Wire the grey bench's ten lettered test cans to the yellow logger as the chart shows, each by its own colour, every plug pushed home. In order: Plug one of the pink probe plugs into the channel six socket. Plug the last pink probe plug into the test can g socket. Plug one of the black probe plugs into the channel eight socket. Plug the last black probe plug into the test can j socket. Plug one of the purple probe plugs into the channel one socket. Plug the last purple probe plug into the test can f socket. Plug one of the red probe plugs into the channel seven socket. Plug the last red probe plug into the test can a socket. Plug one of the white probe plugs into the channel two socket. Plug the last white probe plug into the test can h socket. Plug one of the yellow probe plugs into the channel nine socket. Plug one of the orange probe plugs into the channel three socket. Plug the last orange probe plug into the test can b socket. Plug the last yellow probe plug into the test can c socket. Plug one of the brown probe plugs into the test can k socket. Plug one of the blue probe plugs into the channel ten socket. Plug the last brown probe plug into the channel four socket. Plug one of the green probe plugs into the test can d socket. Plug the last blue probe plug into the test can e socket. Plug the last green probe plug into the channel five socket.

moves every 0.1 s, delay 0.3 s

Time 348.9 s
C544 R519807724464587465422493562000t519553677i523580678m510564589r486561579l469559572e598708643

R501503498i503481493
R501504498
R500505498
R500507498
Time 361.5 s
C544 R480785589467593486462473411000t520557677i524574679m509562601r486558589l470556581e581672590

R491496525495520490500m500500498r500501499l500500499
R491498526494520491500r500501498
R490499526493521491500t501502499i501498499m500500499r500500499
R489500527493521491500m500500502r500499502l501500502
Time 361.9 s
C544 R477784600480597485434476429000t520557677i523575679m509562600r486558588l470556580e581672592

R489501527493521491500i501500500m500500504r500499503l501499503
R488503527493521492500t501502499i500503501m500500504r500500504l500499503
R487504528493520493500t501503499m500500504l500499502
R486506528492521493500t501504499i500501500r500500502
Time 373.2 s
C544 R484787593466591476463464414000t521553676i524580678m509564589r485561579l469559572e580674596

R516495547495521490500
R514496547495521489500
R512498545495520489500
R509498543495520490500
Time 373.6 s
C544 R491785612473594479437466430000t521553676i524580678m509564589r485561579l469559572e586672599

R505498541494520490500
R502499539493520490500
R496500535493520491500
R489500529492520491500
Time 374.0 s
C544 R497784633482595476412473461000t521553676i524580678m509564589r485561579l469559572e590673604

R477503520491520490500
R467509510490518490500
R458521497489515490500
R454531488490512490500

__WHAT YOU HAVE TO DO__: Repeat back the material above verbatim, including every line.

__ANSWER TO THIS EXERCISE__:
Wire the grey bench's ten lettered test cans to the yellow logger as the chart shows, each by its own colour, every plug pushed home. In order: Plug one of the pink probe plugs into the channel six socket. Plug the last pink probe plug into the test can g socket. Plug one of the black probe plugs into the channel eight socket. Plug the last black probe plug into the test can j socket. Plug one of the purple probe plugs into the channel one socket. Plug the last purple probe plug into the test can f socket. Plug one of the red probe plugs into the channel seven socket. Plug the last red probe plug into the test can a socket. Plug one of the white probe plugs into the channel two socket. Plug the last white probe plug into the test can h socket. Plug one of the yellow probe plugs into the channel nine socket. Plug one of the orange probe plugs into the channel three socket. Plug the last orange probe plug into the test can b socket. Plug the last yellow probe plug into the test can c socket. Plug one of the brown probe plugs into the test can k socket. Plug one of the blue probe plugs into the channel ten socket. Plug the last brown probe plug into the channel four socket. Plug one of the green probe plugs into the test can d socket. Plug the last blue probe plug into the test can e socket. Plug the last green probe plug into the channel five socket.

moves every 0.1 s, delay 0.3 s

Time 348.9 s
C544 R519807724464587465422493562000t519553677i523580678m510564589r486561579l469559572e598708643

R501503498i503481493
R501504498
R500505498
R500507498
Time 361.5 s
C544 R480785589467593486462473411000t520557677i524574679m509562601r486558589l470556581e581672590

R491496525495520490500m500500498r500501499l500500499
R491498526494520491500r500501498
R490499526493521491500t501502499i501498499m500500499r500500499
R489500527493521491500m500500502r500499502l501500502
Time 361.9 s
C544 R477784600480597485434476429000t520557677i523575679m509562600r486558588l470556580e581672592

R489501527493521491500i501500500m500500504r500499503l501499503
R488503527493521492500t501502499i500503501m500500504r500500504l500499503
R487504528493520493500t501503499m500500504l500499502
R486506528492521493500t501504499i500501500r500500502
Time 373.2 s
C544 R484787593466591476463464414000t521553676i524580678m509564589r485561579l469559572e580674596

R516495547495521490500
R514496547495521489500
R512498545495520489500
R509498543495520490500
Time 373.6 s
C544 R491785612473594479437466430000t521553676i524580678m509564589r485561579l469559572e586672599

R505498541494520490500
R502499539493520490500
R496500535493520491500
R489500529492520491500
Time 374.0 s
C544 R497784633482595476412473461000t521553676i524580678m509564589r485561579l469559572e590673604

R477503520491520490500
R467509510490518490500
R458521497489515490500
R454531488490512490500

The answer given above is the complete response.